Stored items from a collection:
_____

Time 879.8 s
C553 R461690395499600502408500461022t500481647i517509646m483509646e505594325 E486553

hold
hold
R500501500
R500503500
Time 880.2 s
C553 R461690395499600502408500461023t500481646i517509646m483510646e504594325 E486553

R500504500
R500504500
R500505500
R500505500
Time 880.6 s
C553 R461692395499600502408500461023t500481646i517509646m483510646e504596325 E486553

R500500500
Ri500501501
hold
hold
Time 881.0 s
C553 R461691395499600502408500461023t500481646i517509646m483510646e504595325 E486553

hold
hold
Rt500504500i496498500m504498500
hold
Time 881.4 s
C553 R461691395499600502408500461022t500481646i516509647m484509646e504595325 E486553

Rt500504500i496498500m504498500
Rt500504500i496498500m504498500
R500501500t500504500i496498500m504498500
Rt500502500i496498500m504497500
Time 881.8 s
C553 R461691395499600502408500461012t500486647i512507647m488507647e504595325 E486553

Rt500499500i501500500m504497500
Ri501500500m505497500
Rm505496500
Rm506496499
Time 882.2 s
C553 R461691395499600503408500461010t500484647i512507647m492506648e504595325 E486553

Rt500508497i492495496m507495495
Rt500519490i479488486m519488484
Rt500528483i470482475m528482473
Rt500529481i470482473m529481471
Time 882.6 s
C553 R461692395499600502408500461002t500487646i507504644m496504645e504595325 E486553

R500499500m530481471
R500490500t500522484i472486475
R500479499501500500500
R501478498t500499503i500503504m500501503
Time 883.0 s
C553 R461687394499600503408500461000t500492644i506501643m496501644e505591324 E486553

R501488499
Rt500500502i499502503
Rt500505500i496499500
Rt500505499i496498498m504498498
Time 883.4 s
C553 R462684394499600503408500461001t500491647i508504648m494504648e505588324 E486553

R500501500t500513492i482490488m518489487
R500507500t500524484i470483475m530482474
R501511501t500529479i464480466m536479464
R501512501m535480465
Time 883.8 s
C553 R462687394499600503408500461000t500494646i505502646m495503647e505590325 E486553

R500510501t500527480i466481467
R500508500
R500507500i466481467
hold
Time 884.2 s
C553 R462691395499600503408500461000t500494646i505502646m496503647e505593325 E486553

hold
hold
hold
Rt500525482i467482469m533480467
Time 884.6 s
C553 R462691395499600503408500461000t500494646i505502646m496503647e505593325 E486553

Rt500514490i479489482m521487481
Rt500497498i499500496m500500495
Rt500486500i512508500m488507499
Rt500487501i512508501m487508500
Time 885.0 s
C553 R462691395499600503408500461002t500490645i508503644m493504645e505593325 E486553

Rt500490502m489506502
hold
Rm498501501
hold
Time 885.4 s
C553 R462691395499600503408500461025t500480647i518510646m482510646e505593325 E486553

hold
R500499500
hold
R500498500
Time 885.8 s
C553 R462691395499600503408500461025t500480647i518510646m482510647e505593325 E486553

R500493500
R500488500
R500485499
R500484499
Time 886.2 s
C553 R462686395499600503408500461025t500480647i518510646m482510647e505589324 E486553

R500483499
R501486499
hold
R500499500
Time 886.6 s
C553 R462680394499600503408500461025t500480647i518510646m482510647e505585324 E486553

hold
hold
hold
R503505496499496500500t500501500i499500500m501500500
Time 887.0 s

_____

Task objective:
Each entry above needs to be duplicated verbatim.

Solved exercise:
Time 879.8 s
C553 R461690395499600502408500461022t500481647i517509646m483509646e505594325 E486553

hold
hold
R500501500
R500503500
Time 880.2 s
C553 R461690395499600502408500461023t500481646i517509646m483510646e504594325 E486553

R500504500
R500504500
R500505500
R500505500
Time 880.6 s
C553 R461692395499600502408500461023t500481646i517509646m483510646e504596325 E486553

R500500500
Ri500501501
hold
hold
Time 881.0 s
C553 R461691395499600502408500461023t500481646i517509646m483510646e504595325 E486553

hold
hold
Rt500504500i496498500m504498500
hold
Time 881.4 s
C553 R461691395499600502408500461022t500481646i516509647m484509646e504595325 E486553

Rt500504500i496498500m504498500
Rt500504500i496498500m504498500
R500501500t500504500i496498500m504498500
Rt500502500i496498500m504497500
Time 881.8 s
C553 R461691395499600502408500461012t500486647i512507647m488507647e504595325 E486553

Rt500499500i501500500m504497500
Ri501500500m505497500
Rm505496500
Rm506496499
Time 882.2 s
C553 R461691395499600503408500461010t500484647i512507647m492506648e504595325 E486553

Rt500508497i492495496m507495495
Rt500519490i479488486m519488484
Rt500528483i470482475m528482473
Rt500529481i470482473m529481471
Time 882.6 s
C553 R461692395499600502408500461002t500487646i507504644m496504645e504595325 E486553

R500499500m530481471
R500490500t500522484i472486475
R500479499501500500500
R501478498t500499503i500503504m500501503
Time 883.0 s
C553 R461687394499600503408500461000t500492644i506501643m496501644e505591324 E486553

R501488499
Rt500500502i499502503
Rt500505500i496499500
Rt500505499i496498498m504498498
Time 883.4 s
C553 R462684394499600503408500461001t500491647i508504648m494504648e505588324 E486553

R500501500t500513492i482490488m518489487
R500507500t500524484i470483475m530482474
R501511501t500529479i464480466m536479464
R501512501m535480465
Time 883.8 s
C553 R462687394499600503408500461000t500494646i505502646m495503647e505590325 E486553

R500510501t500527480i466481467
R500508500
R500507500i466481467
hold
Time 884.2 s
C553 R462691395499600503408500461000t500494646i505502646m496503647e505593325 E486553

hold
hold
hold
Rt500525482i467482469m533480467
Time 884.6 s
C553 R462691395499600503408500461000t500494646i505502646m496503647e505593325 E486553

Rt500514490i479489482m521487481
Rt500497498i499500496m500500495
Rt500486500i512508500m488507499
Rt500487501i512508501m487508500
Time 885.0 s
C553 R462691395499600503408500461002t500490645i508503644m493504645e505593325 E486553

Rt500490502m489506502
hold
Rm498501501
hold
Time 885.4 s
C553 R462691395499600503408500461025t500480647i518510646m482510646e505593325 E486553

hold
R500499500
hold
R500498500
Time 885.8 s
C553 R462691395499600503408500461025t500480647i518510646m482510647e505593325 E486553

R500493500
R500488500
R500485499
R500484499
Time 886.2 s
C553 R462686395499600503408500461025t500480647i518510646m482510647e505589324 E486553

R500483499
R501486499
hold
R500499500
Time 886.6 s
C553 R462680394499600503408500461025t500480647i518510646m482510647e505585324 E486553

hold
hold
hold
R503505496499496500500t500501500i499500500m501500500
Time 887.0 s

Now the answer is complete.